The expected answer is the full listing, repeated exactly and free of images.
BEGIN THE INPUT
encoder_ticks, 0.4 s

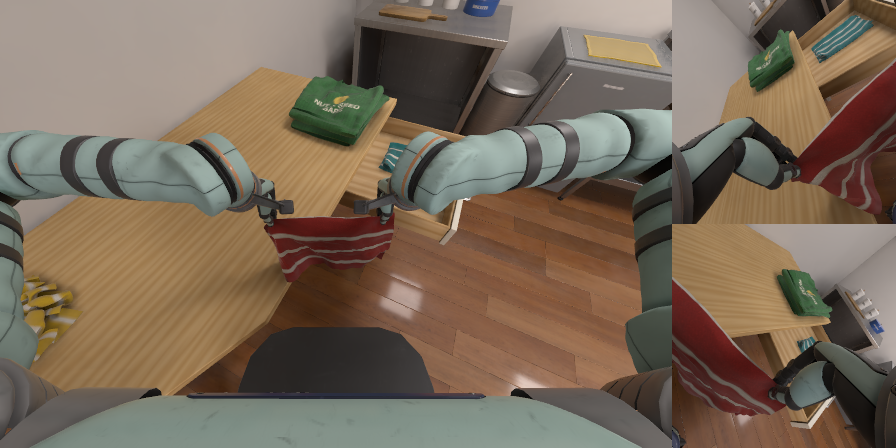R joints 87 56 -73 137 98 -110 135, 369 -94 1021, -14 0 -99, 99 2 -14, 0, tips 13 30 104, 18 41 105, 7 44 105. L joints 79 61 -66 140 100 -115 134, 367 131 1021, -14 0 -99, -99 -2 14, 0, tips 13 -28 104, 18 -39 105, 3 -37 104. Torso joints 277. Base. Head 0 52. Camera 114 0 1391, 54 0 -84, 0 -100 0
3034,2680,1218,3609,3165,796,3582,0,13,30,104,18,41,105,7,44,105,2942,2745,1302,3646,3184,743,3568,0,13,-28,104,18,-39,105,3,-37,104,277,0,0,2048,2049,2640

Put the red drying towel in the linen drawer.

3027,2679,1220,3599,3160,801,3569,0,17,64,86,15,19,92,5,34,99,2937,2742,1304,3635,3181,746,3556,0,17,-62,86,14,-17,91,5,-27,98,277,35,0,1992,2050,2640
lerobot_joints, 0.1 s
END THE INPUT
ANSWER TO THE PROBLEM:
encoder_ticks, 0.4 s

R joints 87 56 -73 137 98 -110 135, 369 -94 1021, -14 0 -99, 99 2 -14, 0, tips 13 30 104, 18 41 105, 7 44 105. L joints 79 61 -66 140 100 -115 134, 367 131 1021, -14 0 -99, -99 -2 14, 0, tips 13 -28 104, 18 -39 105, 3 -37 104. Torso joints 277. Base. Head 0 52. Camera 114 0 1391, 54 0 -84, 0 -100 0
3034,2680,1218,3609,3165,796,3582,0,13,30,104,18,41,105,7,44,105,2942,2745,1302,3646,3184,743,3568,0,13,-28,104,18,-39,105,3,-37,104,277,0,0,2048,2049,2640

Put the red drying towel in the linen drawer.

3027,2679,1220,3599,3160,801,3569,0,17,64,86,15,19,92,5,34,99,2937,2742,1304,3635,3181,746,3556,0,17,-62,86,14,-17,91,5,-27,98,277,35,0,1992,2050,2640
lerobot_joints, 0.1 s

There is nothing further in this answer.